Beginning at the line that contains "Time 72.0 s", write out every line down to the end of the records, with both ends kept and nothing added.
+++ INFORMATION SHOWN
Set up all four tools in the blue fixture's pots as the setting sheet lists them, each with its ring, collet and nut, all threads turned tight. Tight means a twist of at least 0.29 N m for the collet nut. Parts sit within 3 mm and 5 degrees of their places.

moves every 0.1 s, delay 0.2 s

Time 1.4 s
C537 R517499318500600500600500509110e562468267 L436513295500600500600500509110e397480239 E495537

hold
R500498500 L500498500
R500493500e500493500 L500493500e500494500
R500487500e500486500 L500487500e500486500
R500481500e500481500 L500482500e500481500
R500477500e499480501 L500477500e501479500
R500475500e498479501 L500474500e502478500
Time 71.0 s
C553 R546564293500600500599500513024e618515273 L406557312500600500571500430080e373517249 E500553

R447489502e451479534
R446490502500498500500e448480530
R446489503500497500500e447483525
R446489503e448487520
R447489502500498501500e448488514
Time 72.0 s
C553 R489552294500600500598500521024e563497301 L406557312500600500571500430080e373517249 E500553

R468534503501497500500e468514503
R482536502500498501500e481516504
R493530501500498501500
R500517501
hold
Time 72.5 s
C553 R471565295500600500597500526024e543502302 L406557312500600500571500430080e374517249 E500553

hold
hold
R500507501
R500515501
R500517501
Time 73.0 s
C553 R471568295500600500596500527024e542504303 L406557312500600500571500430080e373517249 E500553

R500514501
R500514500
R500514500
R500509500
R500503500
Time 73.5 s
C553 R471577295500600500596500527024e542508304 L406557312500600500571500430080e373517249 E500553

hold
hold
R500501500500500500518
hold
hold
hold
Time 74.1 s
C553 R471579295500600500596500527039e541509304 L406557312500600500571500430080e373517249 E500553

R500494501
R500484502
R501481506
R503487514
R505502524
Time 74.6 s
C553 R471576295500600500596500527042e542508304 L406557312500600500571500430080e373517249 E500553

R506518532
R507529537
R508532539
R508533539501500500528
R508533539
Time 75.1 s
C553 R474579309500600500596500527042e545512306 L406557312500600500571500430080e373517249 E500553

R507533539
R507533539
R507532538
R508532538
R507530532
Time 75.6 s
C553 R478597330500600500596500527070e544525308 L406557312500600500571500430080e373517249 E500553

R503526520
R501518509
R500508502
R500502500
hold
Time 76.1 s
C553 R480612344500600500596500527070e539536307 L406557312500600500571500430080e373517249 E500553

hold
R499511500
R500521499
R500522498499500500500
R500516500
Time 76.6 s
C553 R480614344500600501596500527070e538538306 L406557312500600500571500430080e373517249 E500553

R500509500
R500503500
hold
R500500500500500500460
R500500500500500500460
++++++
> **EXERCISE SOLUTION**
Time 72.0 s
C553 R489552294500600500598500521024e563497301 L406557312500600500571500430080e373517249 E500553

R468534503501497500500e468514503
R482536502500498501500e481516504
R493530501500498501500
R500517501
hold
Time 72.5 s
C553 R471565295500600500597500526024e543502302 L406557312500600500571500430080e374517249 E500553

hold
hold
R500507501
R500515501
R500517501
Time 73.0 s
C553 R471568295500600500596500527024e542504303 L406557312500600500571500430080e373517249 E500553

R500514501
R500514500
R500514500
R500509500
R500503500
Time 73.5 s
C553 R471577295500600500596500527024e542508304 L406557312500600500571500430080e373517249 E500553

hold
hold
R500501500500500500518
hold
hold
hold
Time 74.1 s
C553 R471579295500600500596500527039e541509304 L406557312500600500571500430080e373517249 E500553

R500494501
R500484502
R501481506
R503487514
R505502524
Time 74.6 s
C553 R471576295500600500596500527042e542508304 L406557312500600500571500430080e373517249 E500553

R506518532
R507529537
R508532539
R508533539501500500528
R508533539
Time 75.1 s
C553 R474579309500600500596500527042e545512306 L406557312500600500571500430080e373517249 E500553

R507533539
R507533539
R507532538
R508532538
R507530532
Time 75.6 s
C553 R478597330500600500596500527070e544525308 L406557312500600500571500430080e373517249 E500553

R503526520
R501518509
R500508502
R500502500
hold
Time 76.1 s
C553 R480612344500600500596500527070e539536307 L406557312500600500571500430080e373517249 E500553

hold
R499511500
R500521499
R500522498499500500500
R500516500
Time 76.6 s
C553 R480614344500600501596500527070e538538306 L406557312500600500571500430080e373517249 E500553

R500509500
R500503500
hold
R500500500500500500460
R500500500500500500460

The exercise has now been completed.